The Committee also explored issues relating to risk ST3 on Partnership
Commitment. It was suggested that the Council ought to be more proactive in
assessing the risks of dependency on partners and the possibility that they may
change structure or direction, before the Council began to rely them for the delivery
of strategic priorities. The Council should be more cautious in its reliance on partners
for delivery of strategic priorities and should always consider the potential impact of
the failure of partner organisations at the outset. If services were delivered in house
this risk was mitigated as Cabinet would have complete control. The pitfalls of
partnership working were clearly shown in the commentary to risk ST3 and due
diligence should have been undertaken on the Clinical Commissioning Group before
entering into partnership with them. The risk would not have had such a high rating
if the Council had sought the right assurances in the first place.
Other members of the Committee emphasised the importance of working with
partners and that, given the resources under the Council’s direct control, partnership
working enabled the Council to deliver considerably more to residents. The Council
did have to accept the risk that the financial position or strategic direction of partners
could change That needed to be assessed as early as possible and mitigated where
possible but it should be recognised that it could be very difficult to assess the risk
of, for example, a change in government policy. As partnerships developed and
grew stronger the likelihood of this risk should decrease.
The need to keep risks under regular review, particularly those that related to
frontline services that supported residents, was emphasised. This would minimise
the risk of disruption to vital services for residents.
The Monitoring Officer explained risk ST3 looked at the implications for the authority
if partnerships were to fail. It had been reviewed and raised as a risk for the reasons
set out in the report. However, the Council did understand what those potential
impacts were. As much mitigation as possible was put in place and the Council
worked very closely with partners to try and ensure this did not happen.

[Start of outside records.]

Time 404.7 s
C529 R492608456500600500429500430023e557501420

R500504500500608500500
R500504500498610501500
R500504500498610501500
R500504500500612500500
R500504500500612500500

The Chair invited Councillor King, Leader of the Council and Portfolio Holder for
Strategy, and Councillor Cory, Portfolio Holder for Resources, to respond to the
debate. Councillor King indicated that he had found the Committee’s comments very
helpful and he would continue to review and take advice on the issue. He believed
the risk ST3 had been appropriately assessed and rated but the quality of
relationships with partners was vital and mattered more than the quality of the project
management. Councillor Cory indicated he understood the concerns that had been
raised and that perhaps another level of assurance should be sought in such
circumstances, given the importance of these partnership in delivering the Council’s
priorities. He echoed the comments made about risks reducing as partnerships grew
and emphasised that these partnerships reduced the Council’s risks in terms of
budgetary commitments. The changes in the health arrangements set out in risk
ST3 had been driven by government policy. However, the relationships built up
previously through the Alliance would mitigate the risks of these changes.
It was also queried whether risk CO3 on financial inequality should have increased,
particularly in terms of probability, given the cost of living crisis, It was suggested
that Cabinet could take note of this when it reviewed the Risk Register and Strategy.
RESOLVED that the submission of the Assistant Director’s report to Cabinet to
approve the risk management strategy for 2022/23 be endorsed.